と、毎年正月の丸餅のお出汁のレシピと共に彼は述べていた。
だが、彼の行きつけの駅前のスーパーが鴨スライスを売ってくれない年があった。
あの騒ぎの年だった。
イルカの歌が嫌いだった。
それよりも動物園の「なに、すぐに引き取りに伺います!」の軽トラでジビエだろうがなんだろうが食事費と薄給な食品で毛づやや管理の頭を悩ませては「今日はおごちそうだ」の飼育blogを読んでいる方が好きだった。

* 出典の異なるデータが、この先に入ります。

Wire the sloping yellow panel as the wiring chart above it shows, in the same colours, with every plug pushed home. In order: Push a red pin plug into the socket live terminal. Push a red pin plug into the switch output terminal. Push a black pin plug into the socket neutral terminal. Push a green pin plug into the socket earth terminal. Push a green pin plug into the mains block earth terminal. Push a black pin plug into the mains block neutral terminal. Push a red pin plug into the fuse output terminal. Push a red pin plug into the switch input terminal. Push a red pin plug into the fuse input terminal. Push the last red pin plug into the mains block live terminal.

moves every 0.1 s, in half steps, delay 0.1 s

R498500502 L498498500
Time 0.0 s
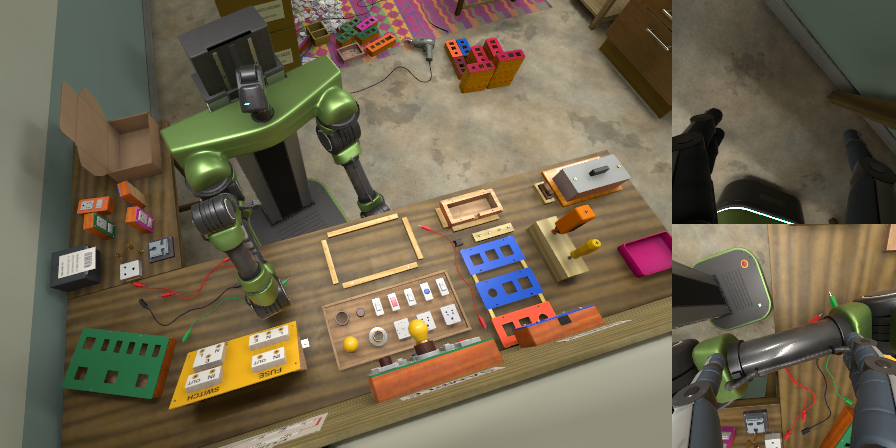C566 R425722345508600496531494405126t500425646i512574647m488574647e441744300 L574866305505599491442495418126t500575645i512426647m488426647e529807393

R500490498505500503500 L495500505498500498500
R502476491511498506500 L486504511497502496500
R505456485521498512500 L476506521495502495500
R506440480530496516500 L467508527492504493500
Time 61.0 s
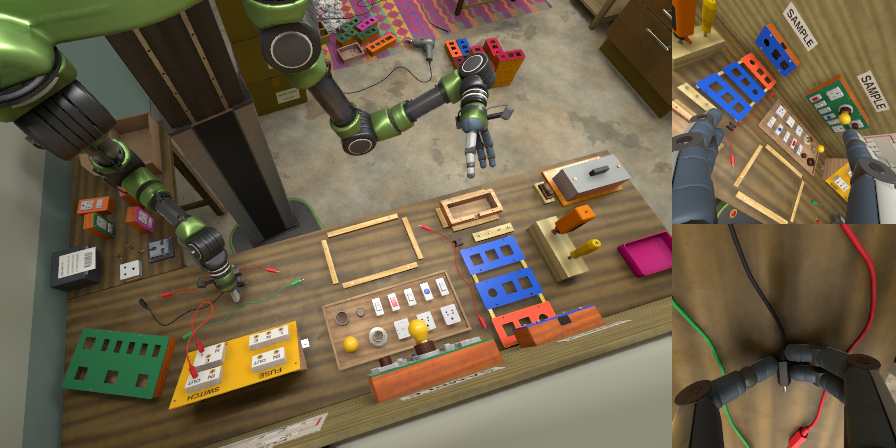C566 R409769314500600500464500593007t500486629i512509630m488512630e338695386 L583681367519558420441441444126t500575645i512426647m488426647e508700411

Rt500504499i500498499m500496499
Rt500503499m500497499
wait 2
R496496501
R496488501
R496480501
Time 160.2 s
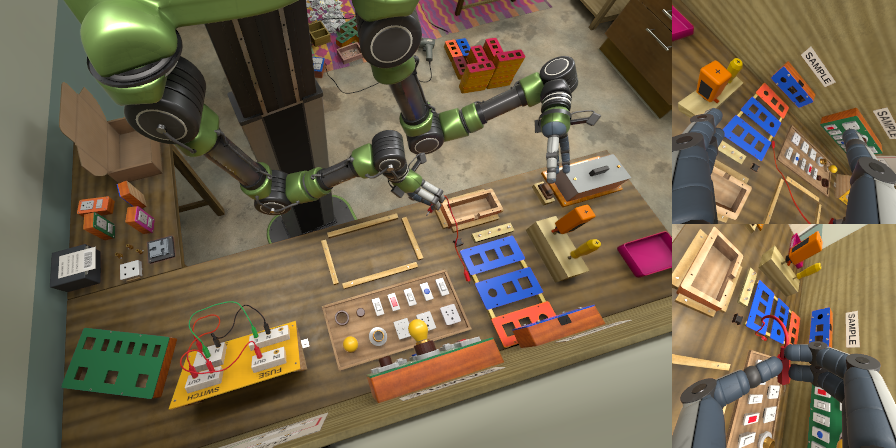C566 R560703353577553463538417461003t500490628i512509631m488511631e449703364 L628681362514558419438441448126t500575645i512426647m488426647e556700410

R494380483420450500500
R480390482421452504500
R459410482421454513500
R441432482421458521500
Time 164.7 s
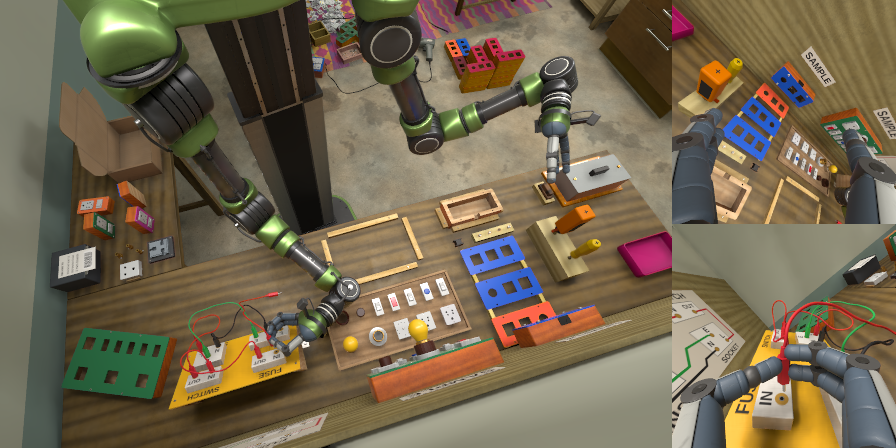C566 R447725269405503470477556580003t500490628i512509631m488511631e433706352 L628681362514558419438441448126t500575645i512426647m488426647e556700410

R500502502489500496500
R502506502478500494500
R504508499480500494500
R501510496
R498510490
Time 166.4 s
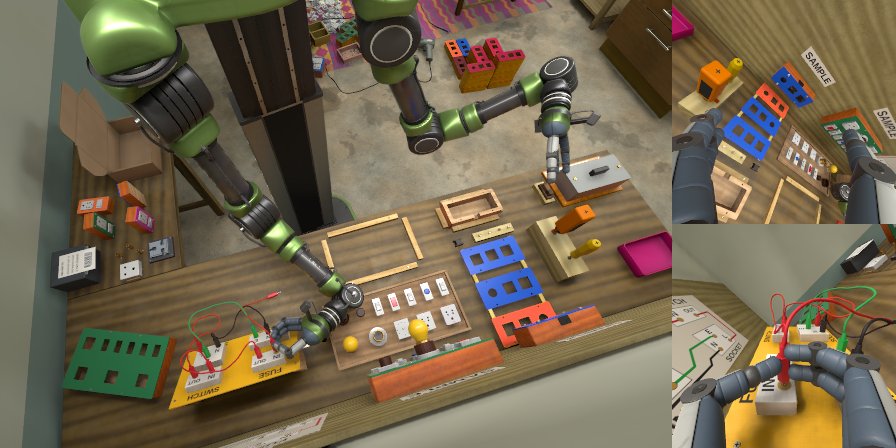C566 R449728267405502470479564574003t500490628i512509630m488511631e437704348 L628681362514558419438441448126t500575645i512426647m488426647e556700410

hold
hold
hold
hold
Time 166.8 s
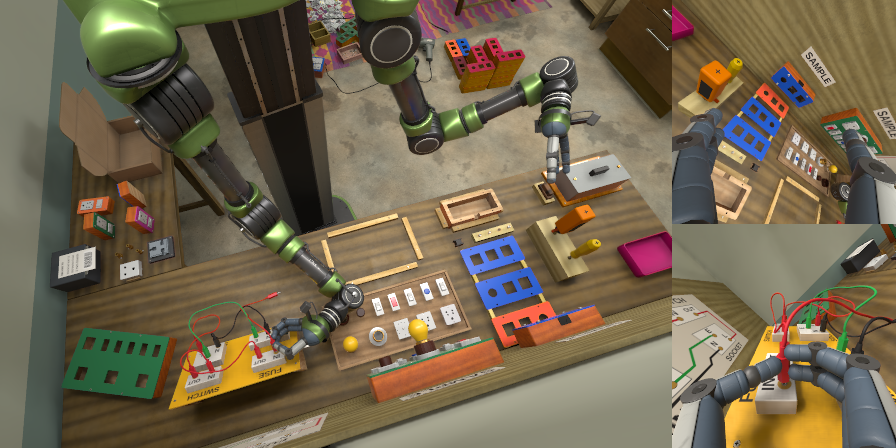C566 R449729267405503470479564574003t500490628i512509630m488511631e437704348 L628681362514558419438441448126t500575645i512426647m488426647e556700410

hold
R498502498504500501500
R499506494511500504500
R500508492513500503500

お互い変態過ぎたので「美味しく食べてね」はいっちゃダメだときつく目力で私は画面越しで言ったの。
そういうのはよそさんでしなさいと。
私が見んところでしんさい。
そしたら怒らんですむからの。
冷凍技術と冷凍食品と配送車の向上。
「冷凍焼けの安いのならエエか?」と言ってみる。
見目さえこだわらなければ。
あと、いらん詮索や心配もさせるのをいつも極力避けて言葉を選んだ。
「夏に送れん」
の理由も保存袋の有無とそこまで配送車の冷凍車に信頼がない私の嫌みもある。
「鳥はブラジルがうまいよ」
「鴨はタイがおおいね」
「鴨とオレンジソースはなぜうまいのだろう(石坂浩二スゴいね)」
「豚がくえんってことはわし田舎から大量に送られたいのししも無理なんよ。え、食いかた?塩コショウで焼いてマヨネーズぶっかけて食うとうまいよ、油が甘い。肉より油」
と怒濤に喋っていた。
「ニシンって甘露煮で無理」という母の話で彼は年越しはいつも鴨と蕎麦で鍋をしめる。
私は別の県に来てスウジュウネン経って熱い蕎麦を食えるようになった。
蕎麦はのびるとなぜ不味い。
不味い蕎麦ばかり当たっていた。
鴨蕎麦を注文する。
この地より南には柚子胡椒が頼めば出してもらえる。
大抵蕎麦に柚子が入ってはいるが。
鴨の肉はなぜ血なまぐさい味がするのだろう。
肉に近い。
そして炙り焼きの焦げ味。
私は年中蕎麦を注文する。
ザル以外は鴨蕎麦になった。
成城石井まで怯えながら探しにいた彼は「なかった」。「あるよ」の私にありがとうの卑屈な物言いはしなかった。
私たちは食の共有ができる大事同志だった。